FIG. 6 is an explanatory view of a state in which the top surface line t is higher than the top surface line T, and shows a case in which the cast diameter is formed to be slightly smaller than the cast diameter obtained in FIG.
That is, the wire 1 that has passed through the large cast forming roller 5
is given a large cast diameter by the roller 5, but then undergoes plastic deformation in the direction of returning the cast by the small cast forming roller 6a that comes into rotational contact, so that the cast diameter formed by the roller 5 becomes the large cast diameter. The cast diameter is corrected to the side, and the cast diameter is eventually formed to be approximately intermediate. Furthermore, wire 1 in Fig. 6
Since the second contact length (QH) is shorter than the contact length (SR) with the small cast forming roller 6a in the case of FIG. 4, the amount of correction of the cast diameter is smaller than in the case of FIG. The influence of the large cast that formed before that remains and it remains as an intermediate cast.

In this way, the present invention is configured to form a small cast diameter and a large cast diameter using two cast forming rollers, and to freely change the wire running route, so that the initially given cast diameter and the later contact This can be corrected by using a cast forming roller that
It has become possible to freely provide a cast diameter ranging from a considerably large cast diameter to a considerably small cast diameter. Therefore, the first layer winding section A and the outermost layer winding section C can supply wire with a small cast diameter to eliminate phenomena such as poor winding and spring back, and are each optimal for the middle layer winding section. By providing a cast diameter of , it became possible to smoothly unwind the wire during welding.
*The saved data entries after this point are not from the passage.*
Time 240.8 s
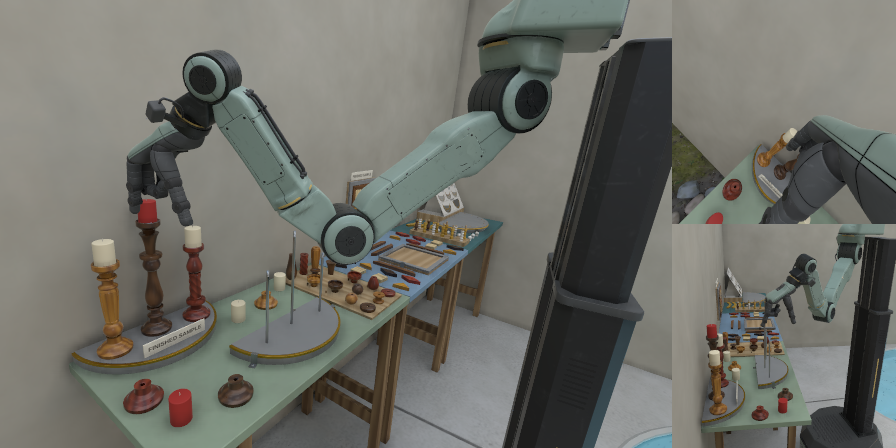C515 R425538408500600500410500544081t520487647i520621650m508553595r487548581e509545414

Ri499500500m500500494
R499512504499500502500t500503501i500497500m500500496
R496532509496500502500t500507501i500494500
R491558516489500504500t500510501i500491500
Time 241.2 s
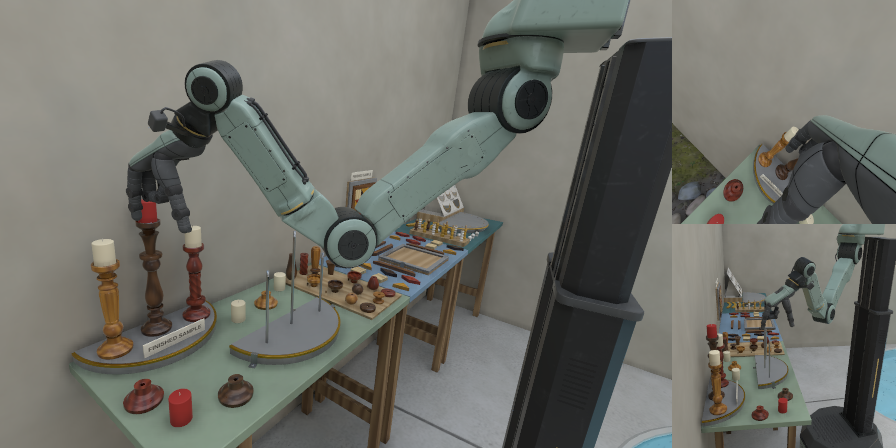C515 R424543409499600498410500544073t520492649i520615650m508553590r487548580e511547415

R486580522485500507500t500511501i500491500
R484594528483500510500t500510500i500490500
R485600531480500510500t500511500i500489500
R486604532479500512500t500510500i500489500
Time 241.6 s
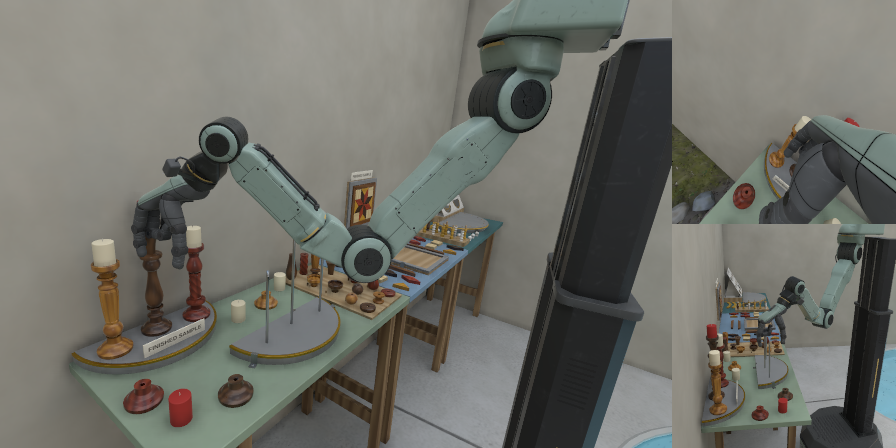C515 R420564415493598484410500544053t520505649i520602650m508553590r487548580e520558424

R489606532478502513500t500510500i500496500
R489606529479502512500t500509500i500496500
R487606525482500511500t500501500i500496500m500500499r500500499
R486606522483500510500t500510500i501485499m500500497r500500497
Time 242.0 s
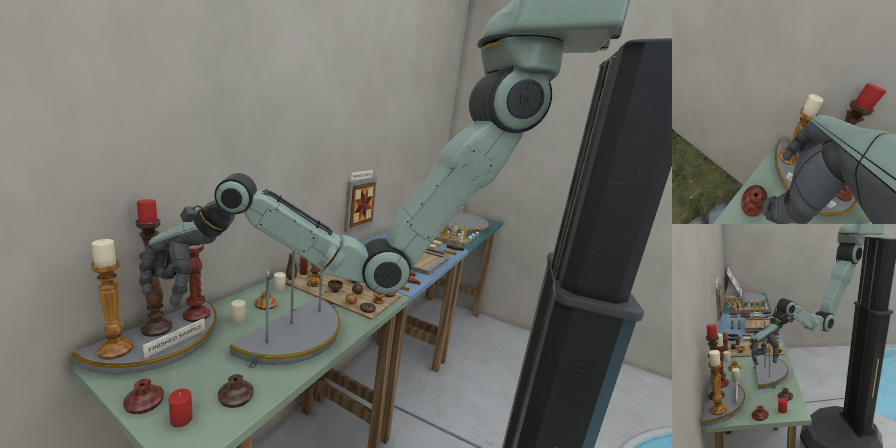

[Brief explanation of the drawing]

Fig. 1 is a partially cutaway side view showing a wire wound around a wire spool, Figs. 2 and 3 are explanatory diagrams showing the wire running situation on a conventional cast forming roller, and Figs. 4, 5, and 6 are views of the present invention. FIG. 1...wire, 2...wire spool, 3...winding drum,
4... Cast forming roller, 5... Large cast forming roller, 6... Auxiliary roller, 6a... Small cast forming roller, 7... Wire supply point.

Claims (1)

[Claims] 1. In a method of winding a wire by giving it a desired winding pattern while running the wire along the circumferential surface of a cast forming roller, a large cast forming roller is fixedly arranged, and the wire feeding point to the roller and the A small cast forming roller that can be displaced so as to cross the wire running trajectory from the supply point to the large cast forming roller is arranged between the starting points of wire contact with the rollers, and when reducing the cast diameter, a small cast forming roller is arranged. Move the roller to the wire supply point side and run the wire along the large cast forming roller, then turn the small cast forming roller to feed the wire in the winding direction to increase the cast diameter. is displaced in the winding direction side so as to cross the traveling locus to shorten the length of circumferential contact between the wire and the small cast forming roller after it has passed around the large cast forming roller. How to wind the wire.